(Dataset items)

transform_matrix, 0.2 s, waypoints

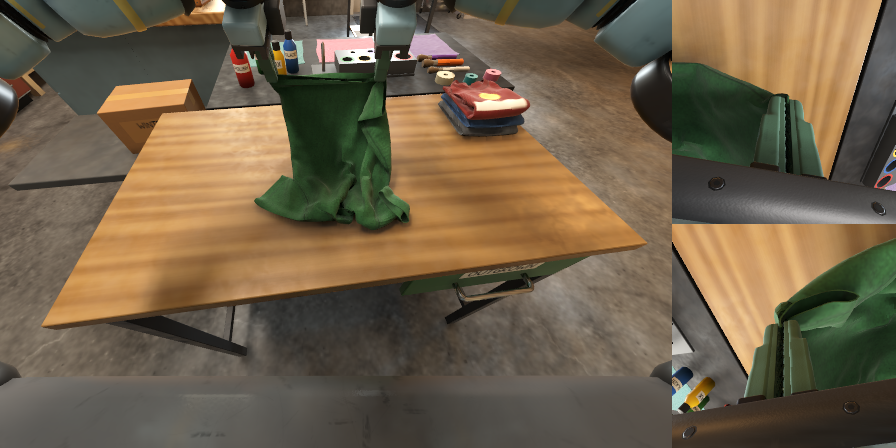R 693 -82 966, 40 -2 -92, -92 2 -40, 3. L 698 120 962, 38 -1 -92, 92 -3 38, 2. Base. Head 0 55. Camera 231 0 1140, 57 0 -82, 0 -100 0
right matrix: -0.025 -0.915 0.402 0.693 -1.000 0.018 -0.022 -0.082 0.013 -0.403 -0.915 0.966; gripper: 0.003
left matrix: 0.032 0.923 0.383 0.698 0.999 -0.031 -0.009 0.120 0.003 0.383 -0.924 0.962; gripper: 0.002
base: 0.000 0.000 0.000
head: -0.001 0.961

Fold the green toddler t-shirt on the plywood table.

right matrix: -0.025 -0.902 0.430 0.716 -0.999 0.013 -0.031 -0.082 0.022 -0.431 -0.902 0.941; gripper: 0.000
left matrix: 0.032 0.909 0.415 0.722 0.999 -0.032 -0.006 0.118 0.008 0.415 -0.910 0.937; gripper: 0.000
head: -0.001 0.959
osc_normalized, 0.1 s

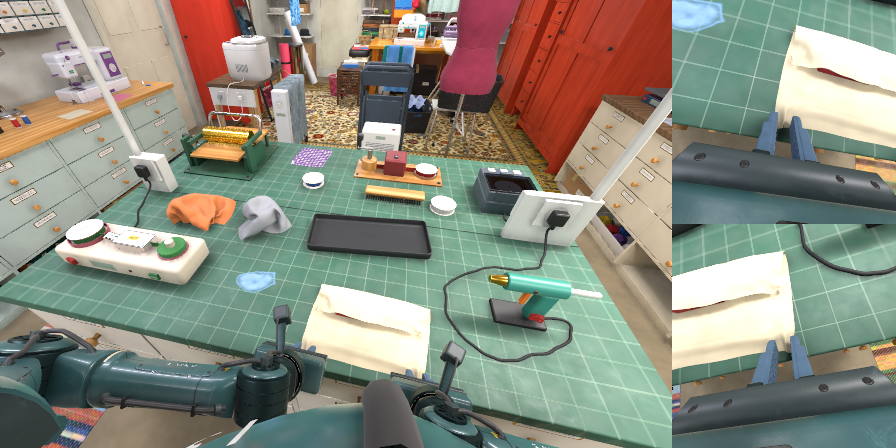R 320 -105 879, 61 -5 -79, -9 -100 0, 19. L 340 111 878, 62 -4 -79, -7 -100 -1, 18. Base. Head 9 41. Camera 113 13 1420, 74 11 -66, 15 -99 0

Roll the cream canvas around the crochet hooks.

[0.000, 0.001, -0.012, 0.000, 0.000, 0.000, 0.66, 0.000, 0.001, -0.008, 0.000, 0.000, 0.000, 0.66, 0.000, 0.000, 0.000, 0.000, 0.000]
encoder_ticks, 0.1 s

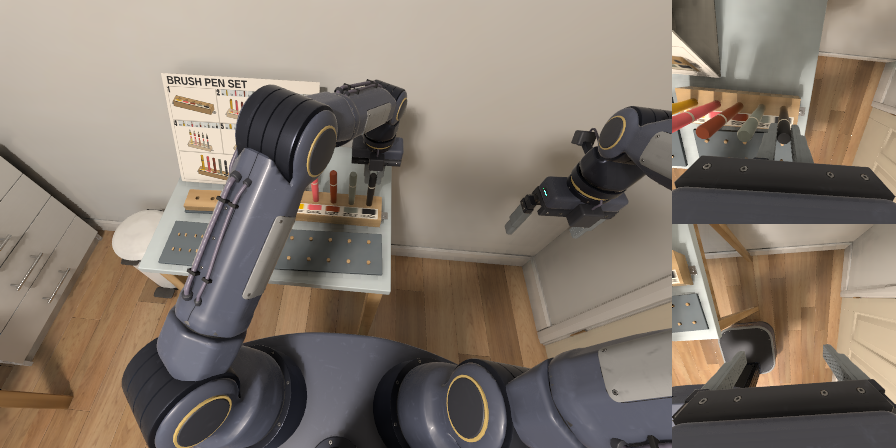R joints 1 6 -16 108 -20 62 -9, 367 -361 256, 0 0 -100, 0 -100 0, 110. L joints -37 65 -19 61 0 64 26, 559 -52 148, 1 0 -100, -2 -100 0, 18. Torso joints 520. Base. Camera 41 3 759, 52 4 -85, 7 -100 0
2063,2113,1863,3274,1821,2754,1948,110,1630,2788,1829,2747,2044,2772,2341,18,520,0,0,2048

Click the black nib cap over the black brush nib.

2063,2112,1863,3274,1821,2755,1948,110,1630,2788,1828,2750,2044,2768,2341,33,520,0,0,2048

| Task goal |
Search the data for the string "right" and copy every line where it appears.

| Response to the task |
right matrix: -0.025 -0.915 0.402 0.693 -1.000 0.018 -0.022 -0.082 0.013 -0.403 -0.915 0.966; gripper: 0.003
right matrix: -0.025 -0.902 0.430 0.716 -0.999 0.013 -0.031 -0.082 0.022 -0.431 -0.902 0.941; gripper: 0.000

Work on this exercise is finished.